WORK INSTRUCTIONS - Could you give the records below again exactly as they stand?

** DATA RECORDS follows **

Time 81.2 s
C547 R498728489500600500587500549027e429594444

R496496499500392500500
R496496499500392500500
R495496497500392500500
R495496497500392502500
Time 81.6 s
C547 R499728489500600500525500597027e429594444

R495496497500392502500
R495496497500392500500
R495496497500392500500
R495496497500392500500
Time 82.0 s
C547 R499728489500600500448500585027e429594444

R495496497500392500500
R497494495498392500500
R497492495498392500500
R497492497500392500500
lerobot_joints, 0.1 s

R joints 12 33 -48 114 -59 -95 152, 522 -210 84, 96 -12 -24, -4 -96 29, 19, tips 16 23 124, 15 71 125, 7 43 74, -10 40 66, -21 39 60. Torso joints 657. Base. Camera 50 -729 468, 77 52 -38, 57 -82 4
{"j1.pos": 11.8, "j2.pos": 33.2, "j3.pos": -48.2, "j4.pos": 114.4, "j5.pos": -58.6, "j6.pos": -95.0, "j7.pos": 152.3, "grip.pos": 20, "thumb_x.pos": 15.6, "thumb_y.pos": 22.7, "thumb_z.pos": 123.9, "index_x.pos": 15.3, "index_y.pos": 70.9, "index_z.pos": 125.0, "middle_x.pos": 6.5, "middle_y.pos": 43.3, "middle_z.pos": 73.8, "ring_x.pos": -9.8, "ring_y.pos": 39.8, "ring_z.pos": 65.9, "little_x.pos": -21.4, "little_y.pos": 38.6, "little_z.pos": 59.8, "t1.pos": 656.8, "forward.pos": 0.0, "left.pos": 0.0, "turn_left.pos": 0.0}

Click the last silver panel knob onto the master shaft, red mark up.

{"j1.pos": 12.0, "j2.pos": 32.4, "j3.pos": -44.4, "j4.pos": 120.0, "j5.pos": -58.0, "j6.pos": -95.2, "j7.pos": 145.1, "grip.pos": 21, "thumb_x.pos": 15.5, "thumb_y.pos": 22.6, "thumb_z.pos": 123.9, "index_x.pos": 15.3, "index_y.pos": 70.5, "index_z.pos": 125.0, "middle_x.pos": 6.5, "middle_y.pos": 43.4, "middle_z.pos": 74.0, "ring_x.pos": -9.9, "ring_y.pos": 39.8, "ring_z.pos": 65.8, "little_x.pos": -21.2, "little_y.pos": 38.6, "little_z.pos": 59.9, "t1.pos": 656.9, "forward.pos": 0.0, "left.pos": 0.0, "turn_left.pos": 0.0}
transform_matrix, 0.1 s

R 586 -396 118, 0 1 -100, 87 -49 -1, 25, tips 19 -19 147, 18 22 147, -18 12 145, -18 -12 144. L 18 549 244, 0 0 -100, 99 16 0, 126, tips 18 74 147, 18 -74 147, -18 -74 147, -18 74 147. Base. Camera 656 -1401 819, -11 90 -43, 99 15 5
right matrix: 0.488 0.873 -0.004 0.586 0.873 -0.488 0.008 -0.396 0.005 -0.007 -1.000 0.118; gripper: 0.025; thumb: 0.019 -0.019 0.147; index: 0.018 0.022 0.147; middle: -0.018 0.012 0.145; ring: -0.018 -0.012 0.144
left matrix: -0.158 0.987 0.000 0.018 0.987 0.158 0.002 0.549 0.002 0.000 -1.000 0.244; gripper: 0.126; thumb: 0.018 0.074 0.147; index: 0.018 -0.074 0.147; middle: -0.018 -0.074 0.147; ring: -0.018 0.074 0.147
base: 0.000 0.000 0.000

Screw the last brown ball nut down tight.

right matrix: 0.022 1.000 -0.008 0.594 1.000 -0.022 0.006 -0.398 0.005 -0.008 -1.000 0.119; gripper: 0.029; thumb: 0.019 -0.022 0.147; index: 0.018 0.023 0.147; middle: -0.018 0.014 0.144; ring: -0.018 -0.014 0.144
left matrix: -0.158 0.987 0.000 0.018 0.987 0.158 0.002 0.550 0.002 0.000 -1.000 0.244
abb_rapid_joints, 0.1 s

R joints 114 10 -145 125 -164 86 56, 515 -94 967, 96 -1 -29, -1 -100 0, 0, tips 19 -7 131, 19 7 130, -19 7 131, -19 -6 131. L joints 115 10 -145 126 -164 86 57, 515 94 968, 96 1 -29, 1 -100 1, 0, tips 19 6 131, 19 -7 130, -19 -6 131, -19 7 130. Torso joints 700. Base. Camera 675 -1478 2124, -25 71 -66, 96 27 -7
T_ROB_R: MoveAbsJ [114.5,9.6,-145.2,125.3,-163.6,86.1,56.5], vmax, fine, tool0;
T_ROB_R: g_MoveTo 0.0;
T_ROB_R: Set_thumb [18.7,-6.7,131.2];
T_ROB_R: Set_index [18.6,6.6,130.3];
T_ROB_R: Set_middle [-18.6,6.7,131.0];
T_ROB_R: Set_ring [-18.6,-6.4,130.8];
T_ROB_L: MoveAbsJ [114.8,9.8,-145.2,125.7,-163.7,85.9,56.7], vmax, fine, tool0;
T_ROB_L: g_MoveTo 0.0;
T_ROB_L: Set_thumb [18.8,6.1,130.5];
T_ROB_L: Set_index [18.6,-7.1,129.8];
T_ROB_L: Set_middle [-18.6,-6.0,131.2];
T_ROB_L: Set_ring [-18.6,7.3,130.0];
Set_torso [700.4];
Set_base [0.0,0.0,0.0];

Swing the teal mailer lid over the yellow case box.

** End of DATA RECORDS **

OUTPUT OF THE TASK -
Time 81.2 s
C547 R498728489500600500587500549027e429594444

R496496499500392500500
R496496499500392500500
R495496497500392500500
R495496497500392502500
Time 81.6 s
C547 R499728489500600500525500597027e429594444

R495496497500392502500
R495496497500392500500
R495496497500392500500
R495496497500392500500
Time 82.0 s
C547 R499728489500600500448500585027e429594444

R495496497500392500500
R497494495498392500500
R497492495498392500500
R497492497500392500500
lerobot_joints, 0.1 s

R joints 12 33 -48 114 -59 -95 152, 522 -210 84, 96 -12 -24, -4 -96 29, 19, tips 16 23 124, 15 71 125, 7 43 74, -10 40 66, -21 39 60. Torso joints 657. Base. Camera 50 -729 468, 77 52 -38, 57 -82 4
{"j1.pos": 11.8, "j2.pos": 33.2, "j3.pos": -48.2, "j4.pos": 114.4, "j5.pos": -58.6, "j6.pos": -95.0, "j7.pos": 152.3, "grip.pos": 20, "thumb_x.pos": 15.6, "thumb_y.pos": 22.7, "thumb_z.pos": 123.9, "index_x.pos": 15.3, "index_y.pos": 70.9, "index_z.pos": 125.0, "middle_x.pos": 6.5, "middle_y.pos": 43.3, "middle_z.pos": 73.8, "ring_x.pos": -9.8, "ring_y.pos": 39.8, "ring_z.pos": 65.9, "little_x.pos": -21.4, "little_y.pos": 38.6, "little_z.pos": 59.8, "t1.pos": 656.8, "forward.pos": 0.0, "left.pos": 0.0, "turn_left.pos": 0.0}

Click the last silver panel knob onto the master shaft, red mark up.

{"j1.pos": 12.0, "j2.pos": 32.4, "j3.pos": -44.4, "j4.pos": 120.0, "j5.pos": -58.0, "j6.pos": -95.2, "j7.pos": 145.1, "grip.pos": 21, "thumb_x.pos": 15.5, "thumb_y.pos": 22.6, "thumb_z.pos": 123.9, "index_x.pos": 15.3, "index_y.pos": 70.5, "index_z.pos": 125.0, "middle_x.pos": 6.5, "middle_y.pos": 43.4, "middle_z.pos": 74.0, "ring_x.pos": -9.9, "ring_y.pos": 39.8, "ring_z.pos": 65.8, "little_x.pos": -21.2, "little_y.pos": 38.6, "little_z.pos": 59.9, "t1.pos": 656.9, "forward.pos": 0.0, "left.pos": 0.0, "turn_left.pos": 0.0}
transform_matrix, 0.1 s

R 586 -396 118, 0 1 -100, 87 -49 -1, 25, tips 19 -19 147, 18 22 147, -18 12 145, -18 -12 144. L 18 549 244, 0 0 -100, 99 16 0, 126, tips 18 74 147, 18 -74 147, -18 -74 147, -18 74 147. Base. Camera 656 -1401 819, -11 90 -43, 99 15 5
right matrix: 0.488 0.873 -0.004 0.586 0.873 -0.488 0.008 -0.396 0.005 -0.007 -1.000 0.118; gripper: 0.025; thumb: 0.019 -0.019 0.147; index: 0.018 0.022 0.147; middle: -0.018 0.012 0.145; ring: -0.018 -0.012 0.144
left matrix: -0.158 0.987 0.000 0.018 0.987 0.158 0.002 0.549 0.002 0.000 -1.000 0.244; gripper: 0.126; thumb: 0.018 0.074 0.147; index: 0.018 -0.074 0.147; middle: -0.018 -0.074 0.147; ring: -0.018 0.074 0.147
base: 0.000 0.000 0.000

Screw the last brown ball nut down tight.

right matrix: 0.022 1.000 -0.008 0.594 1.000 -0.022 0.006 -0.398 0.005 -0.008 -1.000 0.119; gripper: 0.029; thumb: 0.019 -0.022 0.147; index: 0.018 0.023 0.147; middle: -0.018 0.014 0.144; ring: -0.018 -0.014 0.144
left matrix: -0.158 0.987 0.000 0.018 0.987 0.158 0.002 0.550 0.002 0.000 -1.000 0.244
abb_rapid_joints, 0.1 s

R joints 114 10 -145 125 -164 86 56, 515 -94 967, 96 -1 -29, -1 -100 0, 0, tips 19 -7 131, 19 7 130, -19 7 131, -19 -6 131. L joints 115 10 -145 126 -164 86 57, 515 94 968, 96 1 -29, 1 -100 1, 0, tips 19 6 131, 19 -7 130, -19 -6 131, -19 7 130. Torso joints 700. Base. Camera 675 -1478 2124, -25 71 -66, 96 27 -7
T_ROB_R: MoveAbsJ [114.5,9.6,-145.2,125.3,-163.6,86.1,56.5], vmax, fine, tool0;
T_ROB_R: g_MoveTo 0.0;
T_ROB_R: Set_thumb [18.7,-6.7,131.2];
T_ROB_R: Set_index [18.6,6.6,130.3];
T_ROB_R: Set_middle [-18.6,6.7,131.0];
T_ROB_R: Set_ring [-18.6,-6.4,130.8];
T_ROB_L: MoveAbsJ [114.8,9.8,-145.2,125.7,-163.7,85.9,56.7], vmax, fine, tool0;
T_ROB_L: g_MoveTo 0.0;
T_ROB_L: Set_thumb [18.8,6.1,130.5];
T_ROB_L: Set_index [18.6,-7.1,129.8];
T_ROB_L: Set_middle [-18.6,-6.0,131.2];
T_ROB_L: Set_ring [-18.6,7.3,130.0];
Set_torso [700.4];
Set_base [0.0,0.0,0.0];

Swing the teal mailer lid over the yellow case box.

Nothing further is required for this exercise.